In the previous part of this series, we looked at the basic structure of Azure Monitor alerts, and then specifically at metric alerts. In this part we will consider other types of alert that Azure Monitor can emit. We will first discuss application log alerts – sometimes simply called log alerts – which let us be notified about important data emitted into our application logs. Next we will discuss activity log alerts, which notify us when events happen within Azure itself. These include service health alerts, which Azure emits when there are issues with a service.

This post is part of a series:

    • Part 1 provides an introduction to the series by describing why we should instrument our systems, outlines some of the major tools that Azure provides such as Azure Monitor, and argues why we should be adopting an ‘infrastructure as code’ mindset for our instrumentation and monitoring components.

    • Part 2 describes Azure Application Insights, including its proactive detection and alert features. It also outlines a pattern for deploying instrumentation components based on the requirements we might typically have for different environments, from short-lived development and test environments through to production.

    • Part 3 discusses how to publish custom metrics, both through Application Insights and to Azure Monitor. Custom metrics let us enrich the data that is available to our instrumentation components.

    • Part 4 covers the basics of alerts and metric alerts. Azure Monitor’s powerful alerting system is a big topic, and in this part we’ll discuss how it works overall, as well as how to get alerts for built-in and custom metrics.

    • Part 5 (this post) covers log alerts and resource health alerts, two other major types of alerts that Azure Monitor provides. Log alerts let us alert on information coming into Application Insights logs and Log Analytics workspaces, while resource health alerts us when Azure itself is having an issue that may result in downtime or degraded performance.

    • Part 6 (coming soon) describes dashboards.

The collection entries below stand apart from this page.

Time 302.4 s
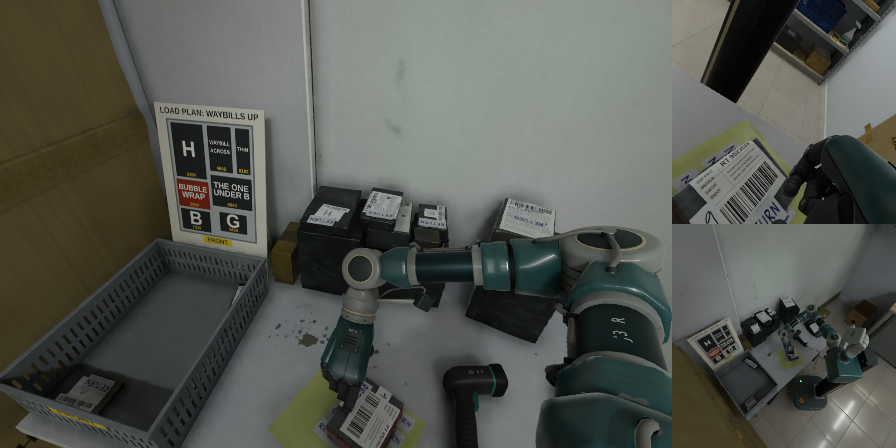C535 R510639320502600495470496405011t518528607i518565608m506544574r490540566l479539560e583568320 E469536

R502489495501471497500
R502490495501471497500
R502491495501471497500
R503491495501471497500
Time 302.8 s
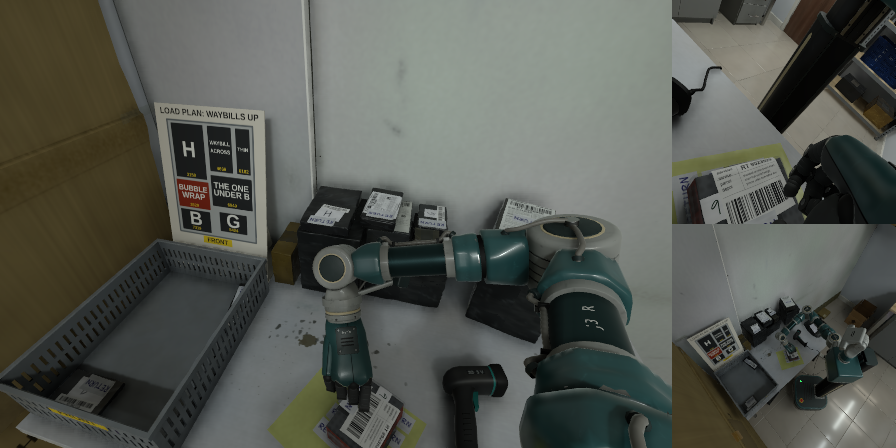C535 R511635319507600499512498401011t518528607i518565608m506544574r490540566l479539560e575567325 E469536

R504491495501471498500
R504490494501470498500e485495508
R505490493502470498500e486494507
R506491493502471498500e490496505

The Azure Portal has a great dashboard UI, and our instrumentation data can be made available as charts. Dashboards are also possible to automate, and I’ll show a few tips and tricks I’ve learned when doing this.

    • Part 7 (coming soon) covers availability tests, which let us proactively monitor our web applications for potential outages. We’ll discuss deploying and automating both single-step (ping) and multi-step availability tests.

    • Part 8 (coming soon) describes autoscale. While this isn’t exactly instrumentation in and of itself, autoscale is built on much of the same data used to drive alerts and dashboards, and autoscale rules can be automated as well.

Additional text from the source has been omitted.